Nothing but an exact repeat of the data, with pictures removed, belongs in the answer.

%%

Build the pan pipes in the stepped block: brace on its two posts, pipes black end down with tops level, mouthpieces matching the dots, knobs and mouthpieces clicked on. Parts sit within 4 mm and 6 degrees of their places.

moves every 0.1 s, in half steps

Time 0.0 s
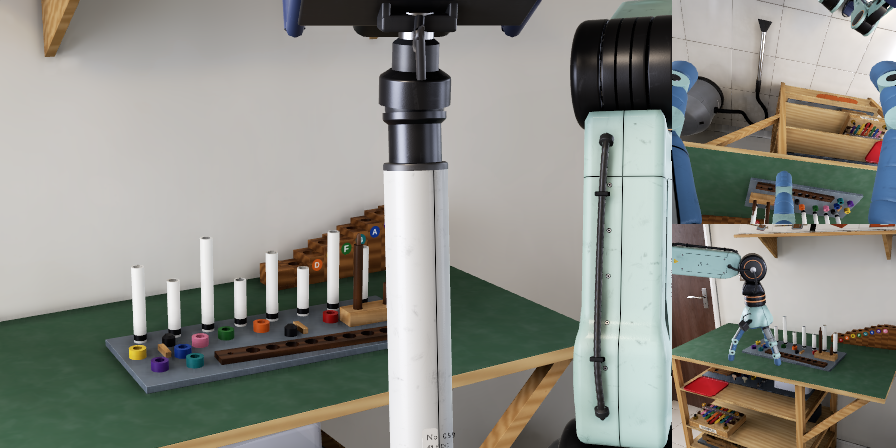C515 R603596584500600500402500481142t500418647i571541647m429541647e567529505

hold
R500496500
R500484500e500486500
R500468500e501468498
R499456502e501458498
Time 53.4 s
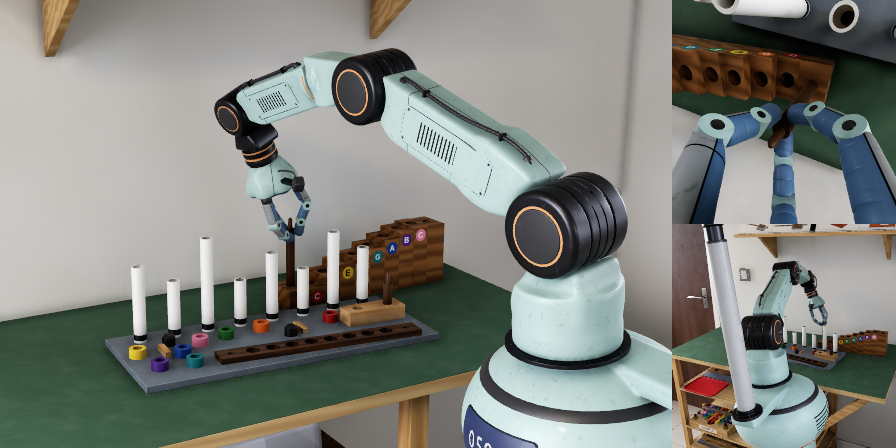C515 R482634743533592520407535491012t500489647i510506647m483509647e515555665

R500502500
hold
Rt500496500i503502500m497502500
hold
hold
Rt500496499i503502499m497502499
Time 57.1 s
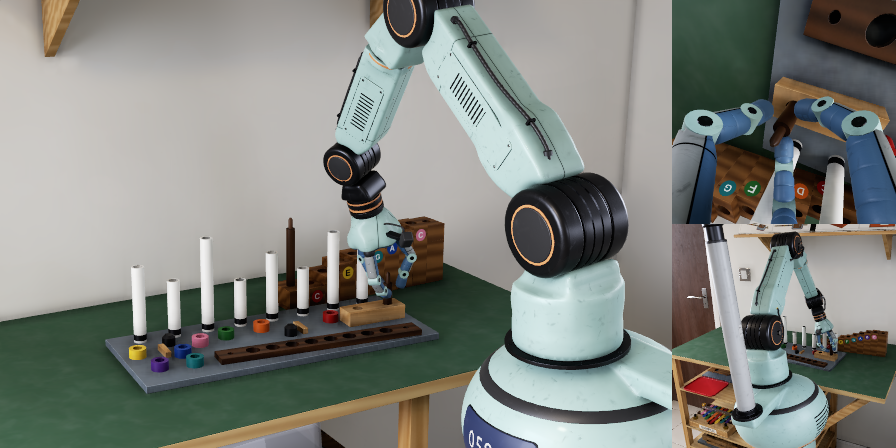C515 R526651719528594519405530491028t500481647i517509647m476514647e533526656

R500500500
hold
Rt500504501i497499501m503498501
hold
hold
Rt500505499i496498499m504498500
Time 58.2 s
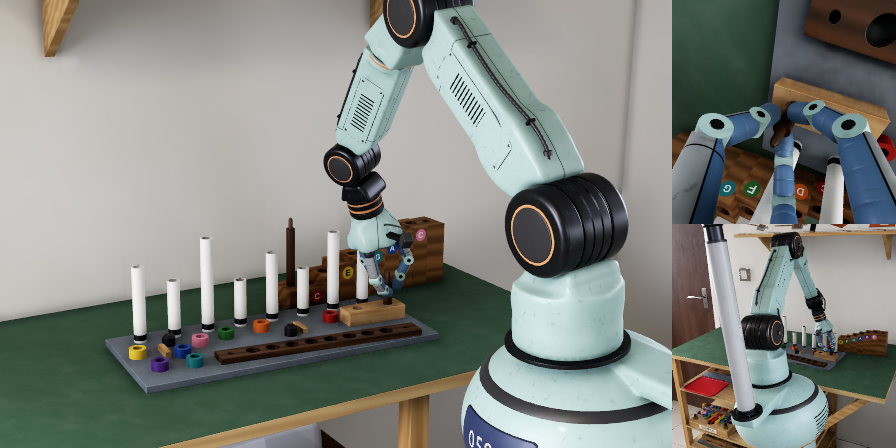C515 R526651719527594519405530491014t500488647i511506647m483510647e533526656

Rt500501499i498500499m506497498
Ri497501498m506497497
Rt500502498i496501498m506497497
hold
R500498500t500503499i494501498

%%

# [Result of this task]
Build the pan pipes in the stepped block: brace on its two posts, pipes black end down with tops level, mouthpieces matching the dots, knobs and mouthpieces clicked on. Parts sit within 4 mm and 6 degrees of their places.

moves every 0.1 s, in half steps

Time 0.0 s
C515 R603596584500600500402500481142t500418647i571541647m429541647e567529505

hold
R500496500
R500484500e500486500
R500468500e501468498
R499456502e501458498
Time 53.4 s
C515 R482634743533592520407535491012t500489647i510506647m483509647e515555665

R500502500
hold
Rt500496500i503502500m497502500
hold
hold
Rt500496499i503502499m497502499
Time 57.1 s
C515 R526651719528594519405530491028t500481647i517509647m476514647e533526656

R500500500
hold
Rt500504501i497499501m503498501
hold
hold
Rt500505499i496498499m504498500
Time 58.2 s
C515 R526651719527594519405530491014t500488647i511506647m483510647e533526656

Rt500501499i498500499m506497498
Ri497501498m506497497
Rt500502498i496501498m506497497
hold
R500498500t500503499i494501498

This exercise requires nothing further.